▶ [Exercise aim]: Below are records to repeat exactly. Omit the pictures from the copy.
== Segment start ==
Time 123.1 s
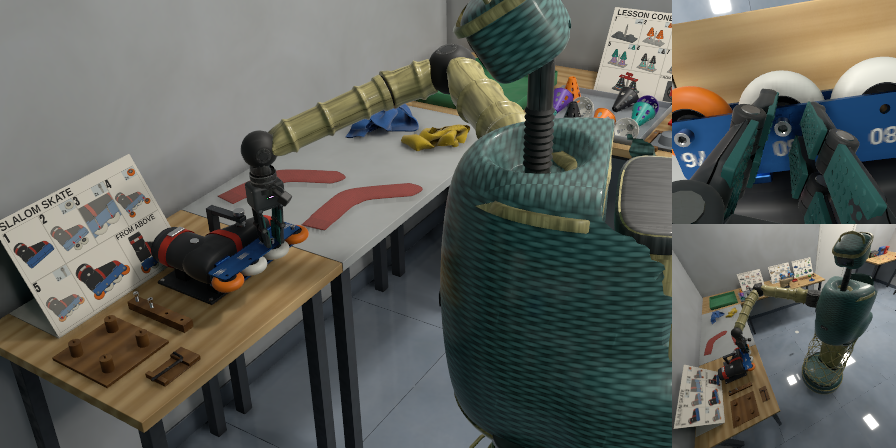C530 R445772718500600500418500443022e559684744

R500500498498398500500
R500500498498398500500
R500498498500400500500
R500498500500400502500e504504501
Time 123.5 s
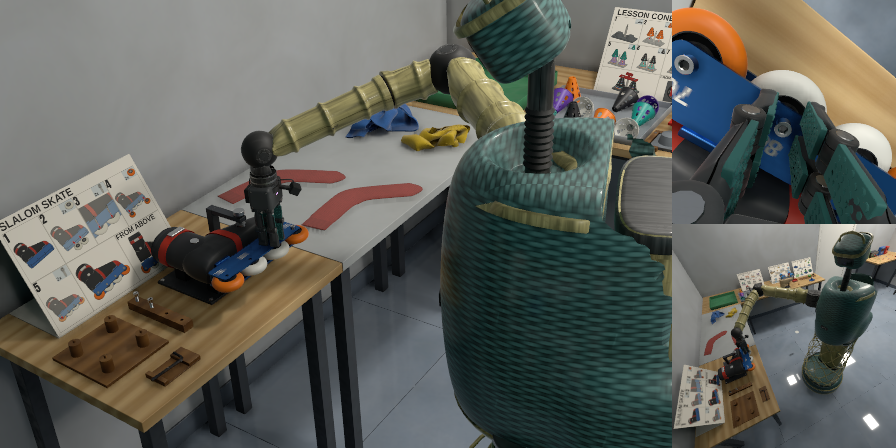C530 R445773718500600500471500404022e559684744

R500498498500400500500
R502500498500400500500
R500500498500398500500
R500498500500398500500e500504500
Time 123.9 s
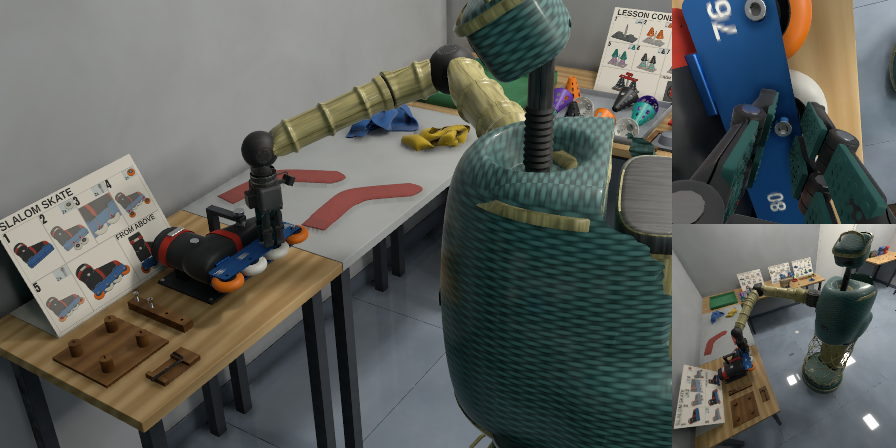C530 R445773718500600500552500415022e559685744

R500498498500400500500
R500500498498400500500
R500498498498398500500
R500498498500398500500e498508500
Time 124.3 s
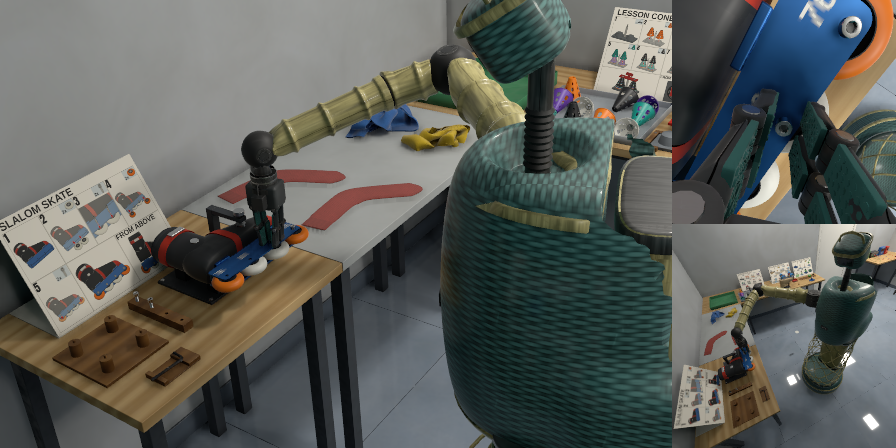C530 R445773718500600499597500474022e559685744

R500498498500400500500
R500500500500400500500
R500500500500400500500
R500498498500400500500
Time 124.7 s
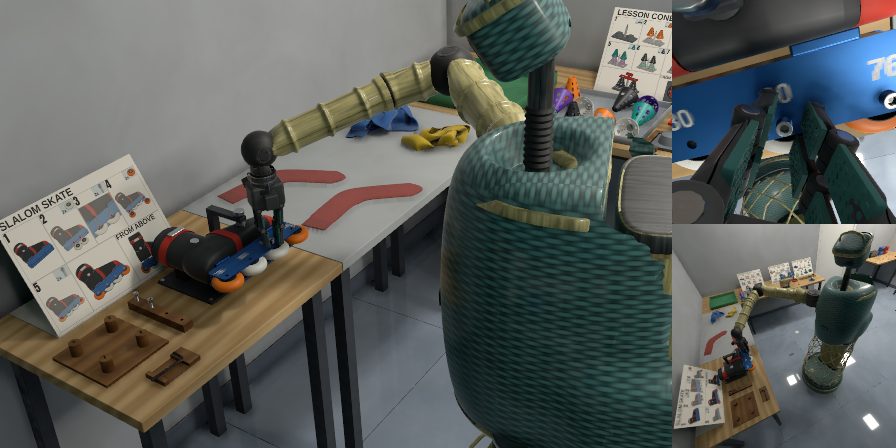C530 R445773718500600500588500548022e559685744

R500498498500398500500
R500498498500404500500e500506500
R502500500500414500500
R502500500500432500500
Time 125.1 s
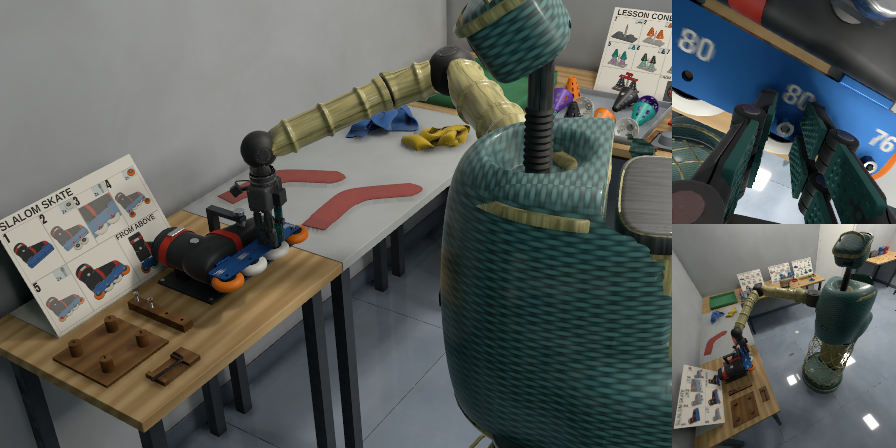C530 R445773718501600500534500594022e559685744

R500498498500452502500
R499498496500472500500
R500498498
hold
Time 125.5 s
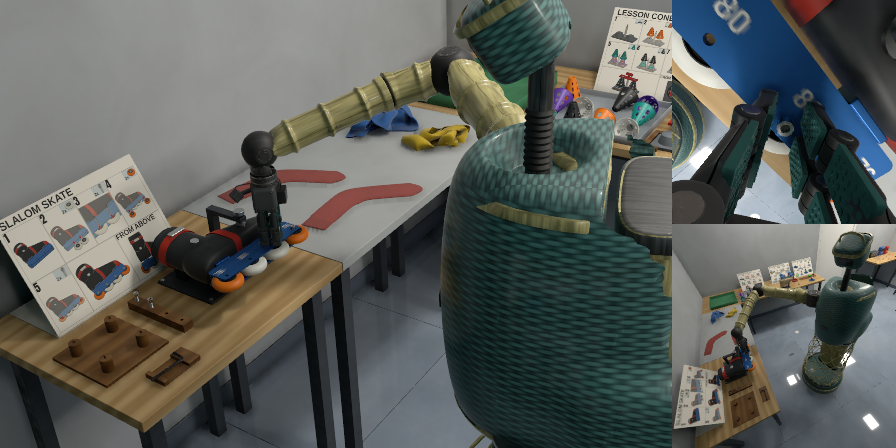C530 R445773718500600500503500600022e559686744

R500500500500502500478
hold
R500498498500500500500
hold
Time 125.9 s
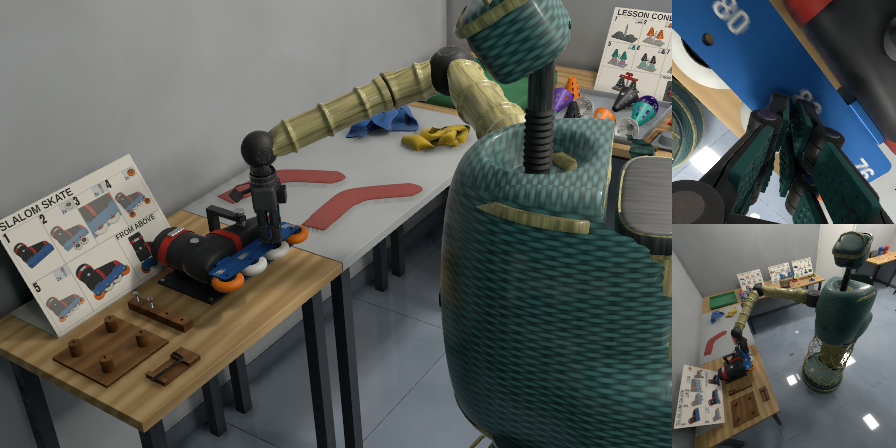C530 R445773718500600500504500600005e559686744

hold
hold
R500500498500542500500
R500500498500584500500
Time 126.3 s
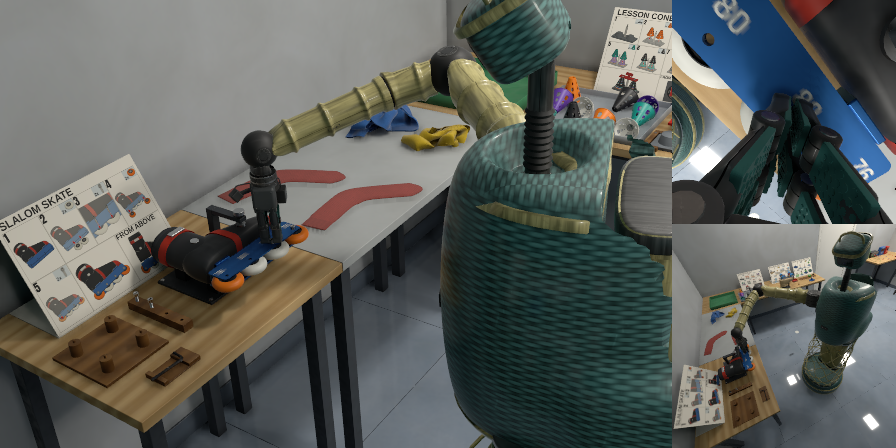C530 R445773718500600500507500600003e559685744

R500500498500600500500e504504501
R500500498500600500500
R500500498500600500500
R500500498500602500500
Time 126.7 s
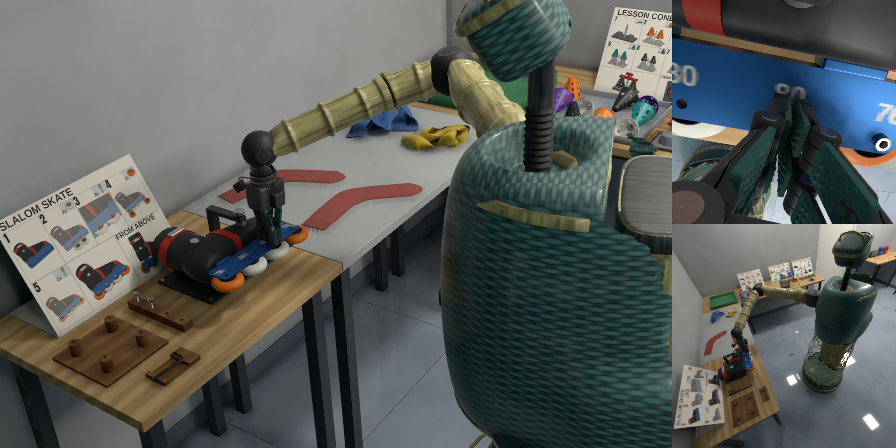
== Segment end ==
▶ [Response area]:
Time 123.1 s
C530 R445772718500600500418500443022e559684744

R500500498498398500500
R500500498498398500500
R500498498500400500500
R500498500500400502500e504504501
Time 123.5 s
C530 R445773718500600500471500404022e559684744

R500498498500400500500
R502500498500400500500
R500500498500398500500
R500498500500398500500e500504500
Time 123.9 s
C530 R445773718500600500552500415022e559685744

R500498498500400500500
R500500498498400500500
R500498498498398500500
R500498498500398500500e498508500
Time 124.3 s
C530 R445773718500600499597500474022e559685744

R500498498500400500500
R500500500500400500500
R500500500500400500500
R500498498500400500500
Time 124.7 s
C530 R445773718500600500588500548022e559685744

R500498498500398500500
R500498498500404500500e500506500
R502500500500414500500
R502500500500432500500
Time 125.1 s
C530 R445773718501600500534500594022e559685744

R500498498500452502500
R499498496500472500500
R500498498
hold
Time 125.5 s
C530 R445773718500600500503500600022e559686744

R500500500500502500478
hold
R500498498500500500500
hold
Time 125.9 s
C530 R445773718500600500504500600005e559686744

hold
hold
R500500498500542500500
R500500498500584500500
Time 126.3 s
C530 R445773718500600500507500600003e559685744

R500500498500600500500e504504501
R500500498500600500500
R500500498500600500500
R500500498500602500500
Time 126.7 s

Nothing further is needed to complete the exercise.